Kae Matundu-Tjiparuro
The issue is not about with how much surgical precision anyone, let alone the Government Institutions Pension Fund (GIPF), would wish to make us believe what and how much it is doing to help the government arrest the 300,000 housing backlog and/or shortage the country is experiencing.
But that 300,000 housing units, by the government’s own assessment, are needed, and what can be done about this backlog by all and sundry, including the GIPF. Because acute shelter-less, homeless and roofless, is the norm in the housing sector in Namibia. Addressing this acute shortage is and cannot be the responsibility of the government alone. As much as the commitment and political, and foremost the financial wherewithal of the government, first and foremost should pave the way for all and sundry to bring their due in this regard. Given the financial wherewithal of the GIPF, perceived or real, it is not and cannot be accidental that it is singled out in this regard. Not so much that its beneficiaries to necessarily draw on their pensions for housing now, but as part of the coterie of both financial institutions and social welfare entities, including local authorities, to collectively look at this acute housing shortage in the country. Most importantly at how sooner than later, governmental and non-governmental, financial and non-financial entities can, severally and collectively, start to address this pressing social issue in all earnest.
Granted the usual line of business of the GIPF, pensions, nevertheless in the desperate search for a solution with hitherto little prospects arresting it firstly, and then reversing it, it is no malice for anyone to float and sell the idea of the GIPF being part of the search for a solution. Especially for the sake of civil servants at the lower end of the social ladder, GIPF’s clients, and effectively its shareholders, unable to afford loans from financial institutions. Their inability to afford must be well known to especially policymakers, and the financial institutions as well, including the GIPF. And that such loans is a pipedream to them because of unaffordability. Unless policymakers and financial advisors in Namibia are living in political and financial Disneyland.
One would expect that it must have been out of this very realisation that the GIPF has established the First Capital Housing Fund. Only to learn that in fact First Capital is charging more than the traditional financial institutions, which is 16% interest on loans. Which cannot but call into question the essence of the facility. How then can those perceiving the GIPF as providing for the elite amidst the suffering of its primary shareholders and would-be beneficiaries be wronged? Admittedly, by the GIPF itself, shareholders, and thus civil servants, can take out loans through this facility for housing. But can, especially those at the lower end of the civil service, realistically do so? And at what cost given the higher interests First Capital is charging? Thus the helpfulness of this fund, cannot but be suspect. Thus the bombastic response of the GIPF communication machinery with senseless and self-serving and self placating pages of editorial to what seem a genuine concern is nothing but impulsively and my
opically defensive.
It cannot but be instructive and informative to know how much of a departure from the normal loan facilities of the commercial financial institutions is the First Capital facility? It is a well-known fact that most of the housing loan facilities by commercial financial institutions, are part of the capitalist system, with their main motivation and goal being profit. Social housing, 30 years plus after Namibian independence, is an anathema to the Namibian housing supply sector. In fact, except for the aborted mass housing project, aborted without any commendable results, with some of the units built in this respect unoccupied and white elephants, social housing is non-existent in Namibia. Meaning that the sector continues to be purely profit-oriented, exploitative and thus capitalist in nature.
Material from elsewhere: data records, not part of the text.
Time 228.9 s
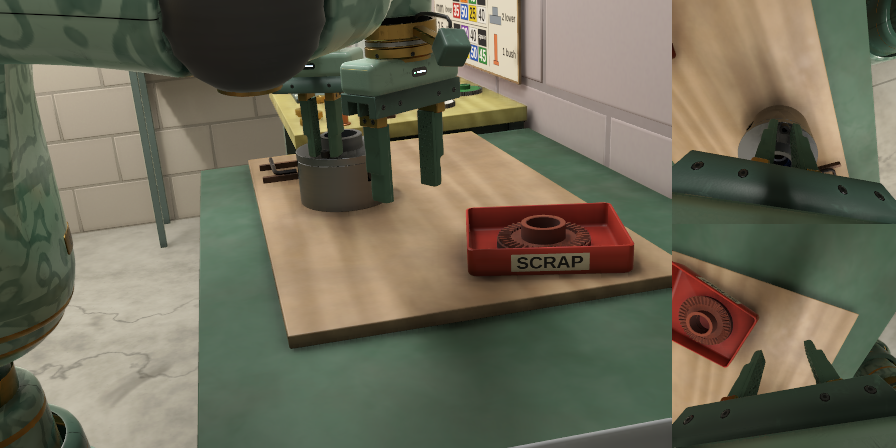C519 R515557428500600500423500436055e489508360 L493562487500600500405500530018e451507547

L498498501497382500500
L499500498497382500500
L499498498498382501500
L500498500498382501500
It is thus unfortunate that the idea of the prime mover as far as the application of GIPF funds to housing projects for low income civil servants have been taken in its literal sense and responded to with a trigger happy attitude by the communication machinery of GIPF.
The intention of the prime mover must have been honestly, nobly and honourably, to earnestly address the acute housing shortage in Namibia among the exploited, neglected and disadvantaged . Instead the response is one of public posturing. The annual housing growth rate in Namibia has officially been said to be 3,700 units per year. This is against a backlog as per last year of 300,000. Meaning this would take about 86 years for Namibia to arrest the backlog, all things being equal. Meaning few homeless people can dream of decent housing in their lifetime.